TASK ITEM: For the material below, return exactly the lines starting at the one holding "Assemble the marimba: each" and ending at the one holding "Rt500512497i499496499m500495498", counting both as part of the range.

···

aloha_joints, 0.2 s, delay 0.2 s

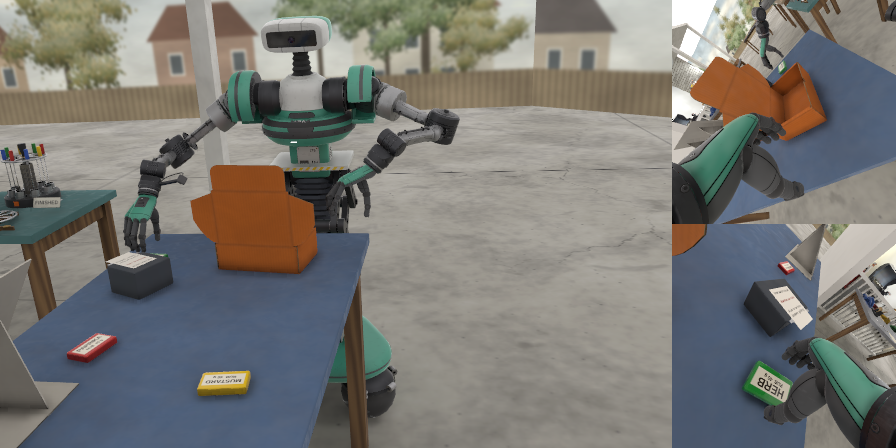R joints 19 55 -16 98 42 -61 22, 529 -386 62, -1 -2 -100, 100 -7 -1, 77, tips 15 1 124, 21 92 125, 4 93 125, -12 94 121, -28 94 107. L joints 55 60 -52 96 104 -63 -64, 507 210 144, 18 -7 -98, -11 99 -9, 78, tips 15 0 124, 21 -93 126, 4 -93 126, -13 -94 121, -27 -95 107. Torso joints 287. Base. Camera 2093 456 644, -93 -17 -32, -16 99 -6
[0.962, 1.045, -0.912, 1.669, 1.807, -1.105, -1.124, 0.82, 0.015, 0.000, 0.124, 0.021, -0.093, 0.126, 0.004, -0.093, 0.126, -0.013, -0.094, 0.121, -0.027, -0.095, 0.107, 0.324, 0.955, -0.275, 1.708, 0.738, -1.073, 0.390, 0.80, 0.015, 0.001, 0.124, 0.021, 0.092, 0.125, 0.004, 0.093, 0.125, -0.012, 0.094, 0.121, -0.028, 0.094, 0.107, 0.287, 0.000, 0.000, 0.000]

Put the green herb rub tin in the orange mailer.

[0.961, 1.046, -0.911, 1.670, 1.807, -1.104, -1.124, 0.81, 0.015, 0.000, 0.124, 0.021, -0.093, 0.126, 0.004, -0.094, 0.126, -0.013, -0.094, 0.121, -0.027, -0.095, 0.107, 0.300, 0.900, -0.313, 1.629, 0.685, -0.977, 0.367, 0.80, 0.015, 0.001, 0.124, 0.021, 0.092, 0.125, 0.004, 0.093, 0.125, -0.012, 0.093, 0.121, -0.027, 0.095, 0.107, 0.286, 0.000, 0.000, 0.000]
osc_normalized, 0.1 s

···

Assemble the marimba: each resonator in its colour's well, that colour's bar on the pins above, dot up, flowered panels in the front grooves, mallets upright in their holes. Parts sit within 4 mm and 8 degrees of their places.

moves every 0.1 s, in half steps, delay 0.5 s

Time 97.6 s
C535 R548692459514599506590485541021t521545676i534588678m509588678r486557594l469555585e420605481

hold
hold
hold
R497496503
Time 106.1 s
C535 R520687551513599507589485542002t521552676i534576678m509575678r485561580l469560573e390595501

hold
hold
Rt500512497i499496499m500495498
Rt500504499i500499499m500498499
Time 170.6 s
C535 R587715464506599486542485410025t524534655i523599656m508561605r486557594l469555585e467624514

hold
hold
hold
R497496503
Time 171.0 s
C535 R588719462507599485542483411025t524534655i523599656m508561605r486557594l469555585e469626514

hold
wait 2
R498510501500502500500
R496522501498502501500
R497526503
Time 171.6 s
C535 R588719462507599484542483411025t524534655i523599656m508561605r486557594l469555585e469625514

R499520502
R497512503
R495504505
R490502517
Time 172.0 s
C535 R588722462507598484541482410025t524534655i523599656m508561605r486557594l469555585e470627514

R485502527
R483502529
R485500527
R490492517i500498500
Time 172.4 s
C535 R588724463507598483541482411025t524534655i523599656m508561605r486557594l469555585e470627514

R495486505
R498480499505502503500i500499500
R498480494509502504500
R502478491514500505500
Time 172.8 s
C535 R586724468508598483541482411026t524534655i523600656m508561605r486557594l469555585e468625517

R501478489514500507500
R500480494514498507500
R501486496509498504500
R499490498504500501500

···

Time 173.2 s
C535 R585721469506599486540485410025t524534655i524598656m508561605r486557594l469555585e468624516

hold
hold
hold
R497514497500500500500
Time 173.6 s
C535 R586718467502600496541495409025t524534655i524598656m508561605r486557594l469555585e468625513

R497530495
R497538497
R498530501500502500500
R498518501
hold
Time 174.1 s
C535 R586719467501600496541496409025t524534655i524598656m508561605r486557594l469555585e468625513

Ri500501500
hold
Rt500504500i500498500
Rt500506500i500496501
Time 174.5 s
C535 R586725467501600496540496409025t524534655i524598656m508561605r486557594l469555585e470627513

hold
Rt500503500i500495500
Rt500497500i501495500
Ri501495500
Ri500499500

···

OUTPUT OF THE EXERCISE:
Assemble the marimba: each resonator in its colour's well, that colour's bar on the pins above, dot up, flowered panels in the front grooves, mallets upright in their holes. Parts sit within 4 mm and 8 degrees of their places.

moves every 0.1 s, in half steps, delay 0.5 s

Time 97.6 s
C535 R548692459514599506590485541021t521545676i534588678m509588678r486557594l469555585e420605481

hold
hold
hold
R497496503
Time 106.1 s
C535 R520687551513599507589485542002t521552676i534576678m509575678r485561580l469560573e390595501

hold
hold
Rt500512497i499496499m500495498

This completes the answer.